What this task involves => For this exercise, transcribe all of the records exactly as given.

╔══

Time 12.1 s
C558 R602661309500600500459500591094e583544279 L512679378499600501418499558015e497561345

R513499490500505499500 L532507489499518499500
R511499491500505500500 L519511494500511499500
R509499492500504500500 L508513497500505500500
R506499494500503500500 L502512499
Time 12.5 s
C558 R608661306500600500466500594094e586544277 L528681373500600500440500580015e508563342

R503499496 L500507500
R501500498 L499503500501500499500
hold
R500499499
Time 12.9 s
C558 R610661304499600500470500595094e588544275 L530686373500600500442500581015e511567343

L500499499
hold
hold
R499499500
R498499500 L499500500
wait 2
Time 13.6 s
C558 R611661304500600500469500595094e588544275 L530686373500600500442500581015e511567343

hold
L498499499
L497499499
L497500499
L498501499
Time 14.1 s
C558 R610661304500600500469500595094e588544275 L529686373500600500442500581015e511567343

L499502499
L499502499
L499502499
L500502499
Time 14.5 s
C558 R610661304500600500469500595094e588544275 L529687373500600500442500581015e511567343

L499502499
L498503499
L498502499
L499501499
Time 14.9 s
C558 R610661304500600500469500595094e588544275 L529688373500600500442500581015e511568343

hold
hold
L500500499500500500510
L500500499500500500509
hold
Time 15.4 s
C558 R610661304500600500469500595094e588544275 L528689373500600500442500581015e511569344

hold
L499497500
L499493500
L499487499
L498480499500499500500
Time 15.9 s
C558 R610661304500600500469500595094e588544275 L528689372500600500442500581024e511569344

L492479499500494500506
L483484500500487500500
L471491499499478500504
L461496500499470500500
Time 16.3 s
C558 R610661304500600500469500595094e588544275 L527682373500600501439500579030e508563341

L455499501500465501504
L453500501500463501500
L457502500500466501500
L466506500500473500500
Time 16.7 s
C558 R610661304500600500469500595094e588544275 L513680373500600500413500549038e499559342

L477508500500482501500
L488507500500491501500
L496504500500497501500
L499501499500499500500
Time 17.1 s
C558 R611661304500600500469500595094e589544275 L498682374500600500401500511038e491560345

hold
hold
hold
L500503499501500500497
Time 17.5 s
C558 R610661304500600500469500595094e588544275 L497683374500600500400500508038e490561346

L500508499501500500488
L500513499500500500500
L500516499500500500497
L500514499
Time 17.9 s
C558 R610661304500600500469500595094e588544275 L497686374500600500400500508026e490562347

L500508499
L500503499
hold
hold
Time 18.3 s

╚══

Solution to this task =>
Time 12.1 s
C558 R602661309500600500459500591094e583544279 L512679378499600501418499558015e497561345

R513499490500505499500 L532507489499518499500
R511499491500505500500 L519511494500511499500
R509499492500504500500 L508513497500505500500
R506499494500503500500 L502512499
Time 12.5 s
C558 R608661306500600500466500594094e586544277 L528681373500600500440500580015e508563342

R503499496 L500507500
R501500498 L499503500501500499500
hold
R500499499
Time 12.9 s
C558 R610661304499600500470500595094e588544275 L530686373500600500442500581015e511567343

L500499499
hold
hold
R499499500
R498499500 L499500500
wait 2
Time 13.6 s
C558 R611661304500600500469500595094e588544275 L530686373500600500442500581015e511567343

hold
L498499499
L497499499
L497500499
L498501499
Time 14.1 s
C558 R610661304500600500469500595094e588544275 L529686373500600500442500581015e511567343

L499502499
L499502499
L499502499
L500502499
Time 14.5 s
C558 R610661304500600500469500595094e588544275 L529687373500600500442500581015e511567343

L499502499
L498503499
L498502499
L499501499
Time 14.9 s
C558 R610661304500600500469500595094e588544275 L529688373500600500442500581015e511568343

hold
hold
L500500499500500500510
L500500499500500500509
hold
Time 15.4 s
C558 R610661304500600500469500595094e588544275 L528689373500600500442500581015e511569344

hold
L499497500
L499493500
L499487499
L498480499500499500500
Time 15.9 s
C558 R610661304500600500469500595094e588544275 L528689372500600500442500581024e511569344

L492479499500494500506
L483484500500487500500
L471491499499478500504
L461496500499470500500
Time 16.3 s
C558 R610661304500600500469500595094e588544275 L527682373500600501439500579030e508563341

L455499501500465501504
L453500501500463501500
L457502500500466501500
L466506500500473500500
Time 16.7 s
C558 R610661304500600500469500595094e588544275 L513680373500600500413500549038e499559342

L477508500500482501500
L488507500500491501500
L496504500500497501500
L499501499500499500500
Time 17.1 s
C558 R611661304500600500469500595094e589544275 L498682374500600500401500511038e491560345

hold
hold
hold
L500503499501500500497
Time 17.5 s
C558 R610661304500600500469500595094e588544275 L497683374500600500400500508038e490561346

L500508499501500500488
L500513499500500500500
L500516499500500500497
L500514499
Time 17.9 s
C558 R610661304500600500469500595094e588544275 L497686374500600500400500508026e490562347

L500508499
L500503499
hold
hold
Time 18.3 s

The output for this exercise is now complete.